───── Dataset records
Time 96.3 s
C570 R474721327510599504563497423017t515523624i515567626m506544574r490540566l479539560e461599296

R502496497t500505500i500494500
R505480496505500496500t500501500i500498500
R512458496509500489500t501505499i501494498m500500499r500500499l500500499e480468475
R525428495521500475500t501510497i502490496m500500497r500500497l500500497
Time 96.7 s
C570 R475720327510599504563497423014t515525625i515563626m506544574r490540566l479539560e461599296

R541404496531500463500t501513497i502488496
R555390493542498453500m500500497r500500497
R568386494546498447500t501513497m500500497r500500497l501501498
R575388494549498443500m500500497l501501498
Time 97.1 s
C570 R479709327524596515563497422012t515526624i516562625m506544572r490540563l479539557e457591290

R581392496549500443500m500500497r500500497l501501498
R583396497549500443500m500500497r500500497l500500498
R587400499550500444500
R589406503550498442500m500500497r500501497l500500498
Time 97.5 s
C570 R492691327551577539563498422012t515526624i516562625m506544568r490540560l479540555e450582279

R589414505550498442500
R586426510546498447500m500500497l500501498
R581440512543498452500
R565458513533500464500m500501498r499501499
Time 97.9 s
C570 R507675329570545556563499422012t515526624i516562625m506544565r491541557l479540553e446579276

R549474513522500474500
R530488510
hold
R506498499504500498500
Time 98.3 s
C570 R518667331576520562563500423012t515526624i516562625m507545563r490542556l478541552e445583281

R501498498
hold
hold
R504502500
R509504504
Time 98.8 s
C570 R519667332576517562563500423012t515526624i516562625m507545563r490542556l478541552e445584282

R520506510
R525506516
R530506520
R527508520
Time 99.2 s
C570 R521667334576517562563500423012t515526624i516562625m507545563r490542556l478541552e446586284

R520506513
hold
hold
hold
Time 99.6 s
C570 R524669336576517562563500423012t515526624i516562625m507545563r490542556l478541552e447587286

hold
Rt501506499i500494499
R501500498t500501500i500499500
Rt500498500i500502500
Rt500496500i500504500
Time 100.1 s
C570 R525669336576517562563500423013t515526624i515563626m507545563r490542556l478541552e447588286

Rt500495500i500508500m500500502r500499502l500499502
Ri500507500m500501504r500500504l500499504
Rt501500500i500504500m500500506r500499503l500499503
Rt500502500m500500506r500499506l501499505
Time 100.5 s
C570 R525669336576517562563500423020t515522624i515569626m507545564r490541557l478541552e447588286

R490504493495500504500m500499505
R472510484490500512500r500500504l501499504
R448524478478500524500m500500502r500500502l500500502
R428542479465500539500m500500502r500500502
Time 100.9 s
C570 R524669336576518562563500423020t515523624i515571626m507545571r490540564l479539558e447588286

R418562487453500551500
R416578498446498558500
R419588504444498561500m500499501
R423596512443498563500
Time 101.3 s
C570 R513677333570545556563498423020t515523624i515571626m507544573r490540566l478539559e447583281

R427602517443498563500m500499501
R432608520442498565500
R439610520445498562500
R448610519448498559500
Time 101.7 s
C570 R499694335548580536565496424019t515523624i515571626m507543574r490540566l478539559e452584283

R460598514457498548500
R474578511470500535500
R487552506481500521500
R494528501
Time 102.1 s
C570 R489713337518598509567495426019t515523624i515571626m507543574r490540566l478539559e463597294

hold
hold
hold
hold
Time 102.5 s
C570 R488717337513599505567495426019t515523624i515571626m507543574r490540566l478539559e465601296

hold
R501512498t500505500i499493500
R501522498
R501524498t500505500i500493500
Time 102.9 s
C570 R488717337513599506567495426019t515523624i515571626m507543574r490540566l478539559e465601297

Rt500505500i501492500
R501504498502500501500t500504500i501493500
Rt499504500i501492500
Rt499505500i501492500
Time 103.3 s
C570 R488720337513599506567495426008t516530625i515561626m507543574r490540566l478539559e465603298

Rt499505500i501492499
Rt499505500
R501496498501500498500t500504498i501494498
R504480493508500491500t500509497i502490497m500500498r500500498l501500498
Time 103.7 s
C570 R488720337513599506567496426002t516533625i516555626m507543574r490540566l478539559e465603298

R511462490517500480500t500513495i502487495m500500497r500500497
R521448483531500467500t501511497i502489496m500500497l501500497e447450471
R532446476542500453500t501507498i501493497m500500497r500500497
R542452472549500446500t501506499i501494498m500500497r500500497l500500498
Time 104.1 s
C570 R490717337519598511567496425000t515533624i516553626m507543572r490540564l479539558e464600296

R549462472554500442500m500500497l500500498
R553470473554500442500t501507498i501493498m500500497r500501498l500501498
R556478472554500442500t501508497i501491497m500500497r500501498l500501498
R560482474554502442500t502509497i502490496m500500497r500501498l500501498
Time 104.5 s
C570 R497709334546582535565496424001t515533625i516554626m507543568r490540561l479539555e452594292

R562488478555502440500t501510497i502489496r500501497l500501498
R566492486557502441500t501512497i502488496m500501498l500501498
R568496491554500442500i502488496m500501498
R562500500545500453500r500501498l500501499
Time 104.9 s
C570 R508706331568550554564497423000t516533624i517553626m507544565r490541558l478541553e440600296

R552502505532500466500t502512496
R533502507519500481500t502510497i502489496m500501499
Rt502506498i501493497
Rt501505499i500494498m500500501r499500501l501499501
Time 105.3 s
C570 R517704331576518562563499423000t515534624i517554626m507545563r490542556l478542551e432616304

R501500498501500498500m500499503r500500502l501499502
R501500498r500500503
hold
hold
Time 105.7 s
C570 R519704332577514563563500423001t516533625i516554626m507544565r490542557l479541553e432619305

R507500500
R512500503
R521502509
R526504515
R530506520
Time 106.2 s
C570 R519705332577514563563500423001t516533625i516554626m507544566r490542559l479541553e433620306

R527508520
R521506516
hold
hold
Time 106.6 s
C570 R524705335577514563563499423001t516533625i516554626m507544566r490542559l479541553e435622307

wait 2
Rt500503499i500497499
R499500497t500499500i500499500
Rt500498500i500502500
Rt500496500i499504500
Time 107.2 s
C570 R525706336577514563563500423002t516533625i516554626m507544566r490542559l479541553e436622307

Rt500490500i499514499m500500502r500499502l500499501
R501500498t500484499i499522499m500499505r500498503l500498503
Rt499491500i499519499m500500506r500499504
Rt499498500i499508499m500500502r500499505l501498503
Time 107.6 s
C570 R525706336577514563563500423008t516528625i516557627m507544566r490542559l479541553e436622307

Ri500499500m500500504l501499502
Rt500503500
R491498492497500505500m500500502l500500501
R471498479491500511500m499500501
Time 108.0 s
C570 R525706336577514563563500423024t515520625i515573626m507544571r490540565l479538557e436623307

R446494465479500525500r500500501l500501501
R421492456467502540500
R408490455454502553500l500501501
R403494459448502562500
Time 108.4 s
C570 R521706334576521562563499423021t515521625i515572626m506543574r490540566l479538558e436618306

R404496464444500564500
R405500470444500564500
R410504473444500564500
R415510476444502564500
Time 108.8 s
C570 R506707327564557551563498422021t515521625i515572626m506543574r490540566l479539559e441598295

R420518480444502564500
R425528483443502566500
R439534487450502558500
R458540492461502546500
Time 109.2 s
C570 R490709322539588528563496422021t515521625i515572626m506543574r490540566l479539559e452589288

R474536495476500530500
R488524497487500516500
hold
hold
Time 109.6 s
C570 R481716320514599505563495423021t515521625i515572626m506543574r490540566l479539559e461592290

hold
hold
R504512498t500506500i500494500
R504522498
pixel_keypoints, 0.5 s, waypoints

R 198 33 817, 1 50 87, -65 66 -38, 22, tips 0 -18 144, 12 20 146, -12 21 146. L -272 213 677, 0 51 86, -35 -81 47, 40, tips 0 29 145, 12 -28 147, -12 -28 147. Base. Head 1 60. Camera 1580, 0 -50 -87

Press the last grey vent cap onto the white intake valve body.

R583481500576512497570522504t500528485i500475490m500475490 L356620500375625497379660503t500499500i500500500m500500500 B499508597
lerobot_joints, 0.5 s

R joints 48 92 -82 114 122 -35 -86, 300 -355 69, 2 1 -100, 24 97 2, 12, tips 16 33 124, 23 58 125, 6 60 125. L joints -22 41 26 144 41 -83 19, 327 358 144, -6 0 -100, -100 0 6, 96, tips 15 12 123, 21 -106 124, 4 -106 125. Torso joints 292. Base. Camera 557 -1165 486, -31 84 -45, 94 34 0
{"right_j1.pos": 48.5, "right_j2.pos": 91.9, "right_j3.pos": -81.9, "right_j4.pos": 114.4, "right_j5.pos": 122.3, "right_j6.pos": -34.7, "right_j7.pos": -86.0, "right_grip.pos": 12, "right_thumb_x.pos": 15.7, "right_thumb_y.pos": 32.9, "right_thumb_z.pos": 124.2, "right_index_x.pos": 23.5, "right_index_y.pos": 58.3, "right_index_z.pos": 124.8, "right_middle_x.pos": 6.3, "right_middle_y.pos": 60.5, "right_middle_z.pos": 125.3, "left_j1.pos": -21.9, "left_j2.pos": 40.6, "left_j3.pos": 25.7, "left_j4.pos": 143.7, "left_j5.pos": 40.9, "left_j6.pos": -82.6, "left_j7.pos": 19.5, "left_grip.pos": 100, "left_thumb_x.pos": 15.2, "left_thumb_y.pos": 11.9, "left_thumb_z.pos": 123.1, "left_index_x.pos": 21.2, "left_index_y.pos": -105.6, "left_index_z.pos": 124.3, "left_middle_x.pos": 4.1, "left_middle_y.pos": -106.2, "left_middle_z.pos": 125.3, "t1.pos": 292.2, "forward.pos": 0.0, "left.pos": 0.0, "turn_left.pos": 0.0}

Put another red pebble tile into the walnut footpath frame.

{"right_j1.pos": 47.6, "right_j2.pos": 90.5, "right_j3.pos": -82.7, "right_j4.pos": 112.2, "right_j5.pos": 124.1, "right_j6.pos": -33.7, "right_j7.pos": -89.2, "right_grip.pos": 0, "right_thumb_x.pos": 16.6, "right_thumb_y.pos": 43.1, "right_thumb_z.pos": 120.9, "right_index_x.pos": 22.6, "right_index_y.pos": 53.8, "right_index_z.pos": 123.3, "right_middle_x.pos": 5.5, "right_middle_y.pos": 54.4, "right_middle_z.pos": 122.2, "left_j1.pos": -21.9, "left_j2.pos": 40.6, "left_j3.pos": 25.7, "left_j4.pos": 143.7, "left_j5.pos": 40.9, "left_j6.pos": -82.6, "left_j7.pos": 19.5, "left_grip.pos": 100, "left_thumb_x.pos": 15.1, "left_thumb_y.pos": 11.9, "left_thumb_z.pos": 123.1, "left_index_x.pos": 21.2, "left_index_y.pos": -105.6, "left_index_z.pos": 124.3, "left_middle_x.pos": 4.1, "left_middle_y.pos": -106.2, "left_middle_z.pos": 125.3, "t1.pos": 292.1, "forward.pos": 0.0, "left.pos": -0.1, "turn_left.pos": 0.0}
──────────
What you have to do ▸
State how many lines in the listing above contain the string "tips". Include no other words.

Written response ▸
2